Shawn R Harrison1, Peter Traykovski2, John C Warner3 and Jeffrey H List3, (1)Cherokee Nation Technology Solutions, contracted to U.S. Geological Survey, Woods Hole Coastal and Marine Science Center, Woods Hole, MA, United States, (2)Woods Hole Oceanographic Institution, Applied Ocean Physics and Engineering, Woods Hole, MA, United States, (3)USGS Coastal and Marine Science Center Woods Hole, Woods Hole, MA, United States
Abstract:
Fire Island is a 50 km long barrier island along the southern shore of Long Island, NY (USA) that protects a populated mainland from large waves and storms. Previous sediment budget analyses have identified cross-shore sediment flux from the inner-continental shelf as the likely sand source [O(200,000 m3/yr)] required to account for accretion along the central segment of the island. To investigate the mechanisms driving cross-shore sediment flux, quad-pod instrument frames were deployed from January to April 2014 along the inner-shelf offshore of Fire Island at 12-15 m water depth equipped with acoustic sensors to concurrently measure surface waves, hydrodynamic flows, near-bed wave orbital velocity and turbulence, vertical profiles of near-bed suspended sediment, and bedform morphology and migration. The measurements were made at this location to quantify cross-shore sediment flux in response to wave forcing at depths where both wave skewness and wave-current interactions should significantly contribute to cross-shore sediment transport.

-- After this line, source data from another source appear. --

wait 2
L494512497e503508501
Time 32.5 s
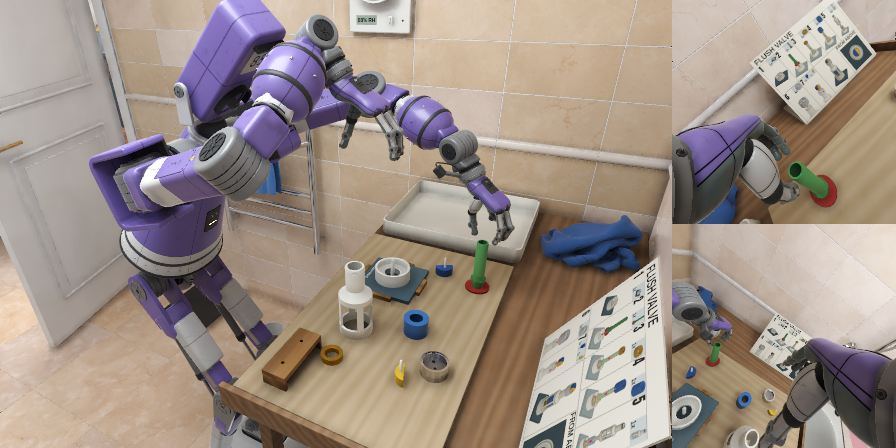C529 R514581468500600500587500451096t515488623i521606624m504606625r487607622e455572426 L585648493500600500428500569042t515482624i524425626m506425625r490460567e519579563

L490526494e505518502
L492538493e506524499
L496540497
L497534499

Bedform migration and geometry were computed from rotary sonar images and consisted of orbital-scale ripples with wavelengths between 0.3 to 1.2 m, and oriented ±40° from directly onshore. Ripple heights ranged from 0.04 to 0.19 m with a slight onshore-directed asymmetry. Ripple migration occurred in response to wave events and was used as a proxy to estimate transport at the bed. Migration rates were related to the cube of near-bed wave-orbital velocity, 〈ubr3〉 in the peak direction of wave propagation. The ripple geometry and migration enabled estimation of the net cross-shore bedload sediment volume flux, which was directed onshore O(1 m3/yr per m alongshore) at the quad-pods during the deployment. These rates will be compared to migration at other locations to determine relative migration scales.
Cross-shore suspended sediment flux was computed from profiles of velocity and acoustic-backscatter estimates of suspended-sediment concentration. These estimates were more sensitive to wave-current interactions than was bedload transport, and will be examined as another possible mechanism for onshore transport.